A lot of other computer-architecture literature uses these terms in the opposite sense, but this is the terminology you will find in Intel's optimization manual, and the names of hardware performance counters like uops_issued.any or uops_dispatched_port.port_5.
exactly how long arbitrary arithmetical x86-64 assembly code will take
It depends on the surrounding code as well, because of OoO exec
Your final subps result doesn't have to be ready before the CPU starts running later instructions. Latency only matters for later instructions that need that value as an input, not for integer looping and whatnot.
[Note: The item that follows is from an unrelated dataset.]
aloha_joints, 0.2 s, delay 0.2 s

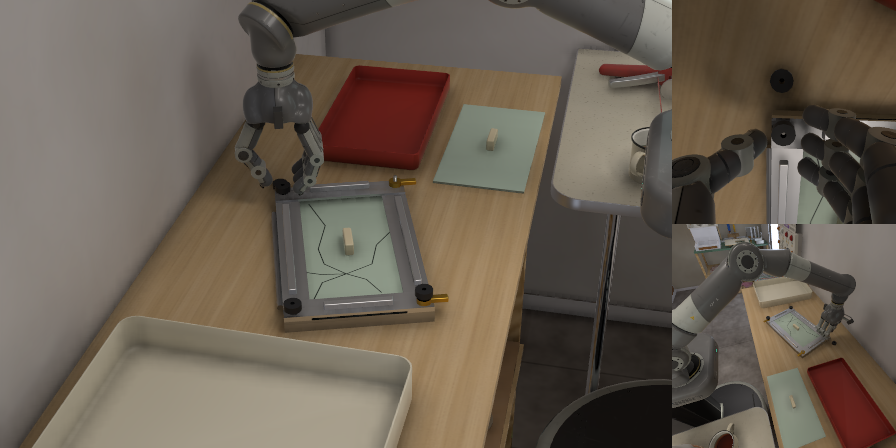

Sometimes throughput is what matters, and out-of-order exec can hide the latency of multiple independent short dependency chains. (e.g. if you're doing the same thing to every element of a big array of multiple vectors, multiple cross products can be in flight at once.) You'll end up with multiple iterations in flight at once, even though in program order you finish all of one iteration before doing any of the next. (Software pipelining can help for high-latency loop bodies if OoO exec has a hard time doing all the reordering in HW.)
There are three major dimensions to analyze for a short block
You can approximately characterize a short block of non-branching code in terms of these three factors. Usually only one of them is the bottleneck for a given use-case. Often you're looking at a block that you will use as part of a loop, not as the whole loop body, but OoO exec normally works well enough that you can just add up these numbers for a couple different blocks, if they're not so long that OoO window size prevents finding all the ILP.
latency from each input to the output(s). Look at which instructions are on the dependency chain from each input to each output. e.g. one choice might need one input to be ready sooner.
total uop count (for front-end throughput bottlenecks), fused-domain on Intel CPUs. e.g. Core2 and later can in theory issue/rename 4 fused-domain uops per clock into the out-of-order scheduler/ROB. Sandybridge-family can often achieve that in practice with the uop cache and loop buffer, especially Skylake with its improved decoders and uop-cache throughput.
uop count for each back-end execution port (unfused domain). e.g. shuffle-heavy code will often bottleneck on port 5 on Intel CPUs. Intel usually only publishes throughput numbers, not port breakdowns, which is why you have to look at Agner Fog's tables (or IACA output) to do anything meaningful if you're not just repeating the same instruction a zillion times.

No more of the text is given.